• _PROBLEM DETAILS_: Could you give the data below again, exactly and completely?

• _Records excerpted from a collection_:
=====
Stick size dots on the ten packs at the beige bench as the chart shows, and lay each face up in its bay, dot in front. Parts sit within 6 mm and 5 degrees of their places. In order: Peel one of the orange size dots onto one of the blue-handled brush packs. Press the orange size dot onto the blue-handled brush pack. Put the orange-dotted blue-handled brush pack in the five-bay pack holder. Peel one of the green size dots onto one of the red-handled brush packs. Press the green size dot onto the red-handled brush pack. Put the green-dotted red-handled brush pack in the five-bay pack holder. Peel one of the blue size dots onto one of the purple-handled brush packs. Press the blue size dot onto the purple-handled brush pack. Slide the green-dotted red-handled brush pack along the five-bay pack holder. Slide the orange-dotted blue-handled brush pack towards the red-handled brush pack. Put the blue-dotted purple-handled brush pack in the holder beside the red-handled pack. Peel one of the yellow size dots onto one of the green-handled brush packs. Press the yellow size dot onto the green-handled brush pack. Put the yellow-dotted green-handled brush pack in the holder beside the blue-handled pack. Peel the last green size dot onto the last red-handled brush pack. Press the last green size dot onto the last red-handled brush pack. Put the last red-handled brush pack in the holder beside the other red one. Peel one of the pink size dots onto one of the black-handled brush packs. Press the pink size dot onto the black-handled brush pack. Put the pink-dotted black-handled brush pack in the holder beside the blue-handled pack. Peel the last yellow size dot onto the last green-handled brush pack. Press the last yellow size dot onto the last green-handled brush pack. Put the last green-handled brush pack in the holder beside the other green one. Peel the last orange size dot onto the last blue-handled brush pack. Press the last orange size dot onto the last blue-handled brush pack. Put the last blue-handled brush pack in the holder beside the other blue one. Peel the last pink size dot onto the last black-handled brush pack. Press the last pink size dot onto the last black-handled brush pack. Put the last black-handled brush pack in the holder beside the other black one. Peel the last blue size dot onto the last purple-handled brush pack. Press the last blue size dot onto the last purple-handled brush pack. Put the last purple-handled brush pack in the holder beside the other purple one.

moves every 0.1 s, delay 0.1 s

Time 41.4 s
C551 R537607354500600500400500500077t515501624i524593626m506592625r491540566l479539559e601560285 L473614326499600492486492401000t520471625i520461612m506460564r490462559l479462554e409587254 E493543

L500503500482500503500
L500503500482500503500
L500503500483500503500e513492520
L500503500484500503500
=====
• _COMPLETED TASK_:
Stick size dots on the ten packs at the beige bench as the chart shows, and lay each face up in its bay, dot in front. Parts sit within 6 mm and 5 degrees of their places. In order: Peel one of the orange size dots onto one of the blue-handled brush packs. Press the orange size dot onto the blue-handled brush pack. Put the orange-dotted blue-handled brush pack in the five-bay pack holder. Peel one of the green size dots onto one of the red-handled brush packs. Press the green size dot onto the red-handled brush pack. Put the green-dotted red-handled brush pack in the five-bay pack holder. Peel one of the blue size dots onto one of the purple-handled brush packs. Press the blue size dot onto the purple-handled brush pack. Slide the green-dotted red-handled brush pack along the five-bay pack holder. Slide the orange-dotted blue-handled brush pack towards the red-handled brush pack. Put the blue-dotted purple-handled brush pack in the holder beside the red-handled pack. Peel one of the yellow size dots onto one of the green-handled brush packs. Press the yellow size dot onto the green-handled brush pack. Put the yellow-dotted green-handled brush pack in the holder beside the blue-handled pack. Peel the last green size dot onto the last red-handled brush pack. Press the last green size dot onto the last red-handled brush pack. Put the last red-handled brush pack in the holder beside the other red one. Peel one of the pink size dots onto one of the black-handled brush packs. Press the pink size dot onto the black-handled brush pack. Put the pink-dotted black-handled brush pack in the holder beside the blue-handled pack. Peel the last yellow size dot onto the last green-handled brush pack. Press the last yellow size dot onto the last green-handled brush pack. Put the last green-handled brush pack in the holder beside the other green one. Peel the last orange size dot onto the last blue-handled brush pack. Press the last orange size dot onto the last blue-handled brush pack. Put the last blue-handled brush pack in the holder beside the other blue one. Peel the last pink size dot onto the last black-handled brush pack. Press the last pink size dot onto the last black-handled brush pack. Put the last black-handled brush pack in the holder beside the other black one. Peel the last blue size dot onto the last purple-handled brush pack. Press the last blue size dot onto the last purple-handled brush pack. Put the last purple-handled brush pack in the holder beside the other purple one.

moves every 0.1 s, delay 0.1 s

Time 41.4 s
C551 R537607354500600500400500500077t515501624i524593626m506592625r491540566l479539559e601560285 L473614326499600492486492401000t520471625i520461612m506460564r490462559l479462554e409587254 E493543

L500503500482500503500
L500503500482500503500
L500503500483500503500e513492520
L500503500484500503500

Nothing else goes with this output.